Vanamonde #665 - (Hertz) My impression of Karahashi Takayuki from Animé L.A. 2 was that he could be a fine panelist in his own right, not just a translator for others. Do you know whether he lives in America, or did he come from Japan with Inoue-san?

Fish Out of Water #157 - (Helgesen) Have any decorated evergreens in December been anything other than Christmas symbols (or generic "holiday symbols" this last year, I suppose) for the past several centuries? This reminds me of the first time that I saw mistletoe in its natural state, during one of Bĵo Trimble's camping trps into the desert during the 1960s. The mistletoe had killed the tree in which it was a parasite and was perched in the skeletal branches of the dead tree like a bloated octopus. Very creepy.

I Ergonomically Undulate - (Gold) It sounds like future TV series will be much more stfnal than TV used to be, when s-f programs were both rare and clearly labeled. I assume that future-war and political-conspiracy plots will be considered mainstream and not s-f by the TV programming executives today. ## Hooray for the Narnian movies being produced in the order the books were originally published!

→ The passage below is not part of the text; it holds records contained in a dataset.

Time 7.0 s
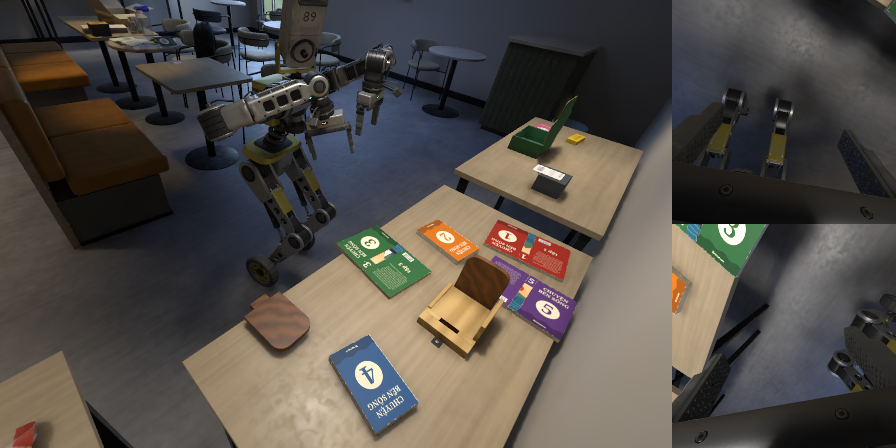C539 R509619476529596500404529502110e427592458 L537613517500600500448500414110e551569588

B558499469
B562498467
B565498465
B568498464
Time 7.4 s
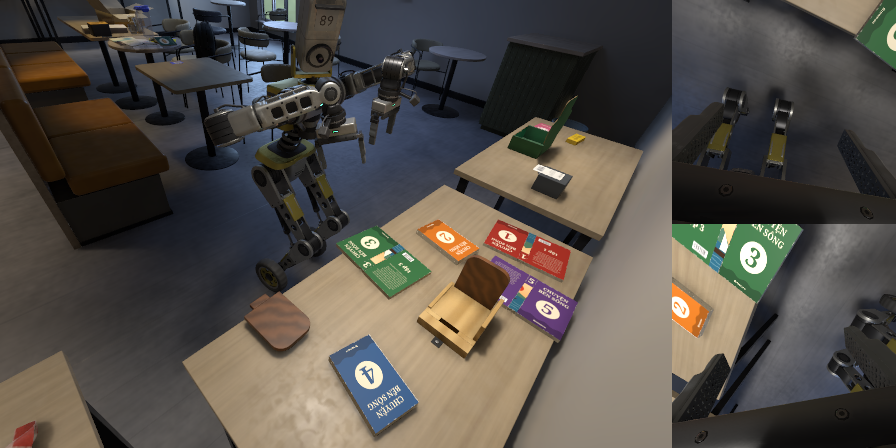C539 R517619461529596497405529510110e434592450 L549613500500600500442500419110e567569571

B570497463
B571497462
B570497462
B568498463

I will look forward to Prince Caspian late next year. ## I wish that the professional subtitlers of the anime AirMaster series had looked up "luchadore" as you did, instead of spelling it "roochadore". (AirMaster battles the masked luchadores who wander the streets of Tokyo. It is not an awfully serious TV series, although more serious than the same anime studio's Bobobo-bo Bo-bobo about the superhero with the prehensile nose hairs, master of the school of Nose Hair Karate.) ## On "technically, there were no sciences at the time of The Iliad", I just finished reading (from the L.A. Public Library) The Pig Scrolls, by Paul Shipton, a Monty-Pythonesque take on the Trojan War period as narrated by one of Odysseus' shipmates who does not get turned back from a pig by Circe along with the other sailors. An important character is the philosopher Thales, who is portrayed as history's first Mad Scientist, inventor of the atomic-powered toaster, leaky ballpoint pens, etc. I recommend the novel to those who like lines like, "The rest of the day went by so slowly, I couldn't help wondering if Apollo hadn't parked the Chariot of the Sun and slunk off for a bag of chips." ## Thanks for the photographs of the armonica/glass harmonica. It certainly does not look like a traditional harmonica.

Luny Tunes #11 - (Castora) On oil still being produced deep in the earth, I am never forget (who said that?) the Irwin Allen disaster movie, or the LASFS' reaction to it (When Time Ran Out, 1980), that starred Paul Newman as an oil-well drilling foreman for a major oil company that was prospecting for a new oil field in the flanks of an active volcano. Were you around the LASFS at the time? ## I just checked the Los Angeles Public Library catalogue online. The library may not have carried the Uncle Wiggily books when I was a boy, but it has a 1988 edition of Uncle Wiggily to the Rescue (32 pages) today. I have reserved it, and I wll review it here after Kay Shapero picks it up for me.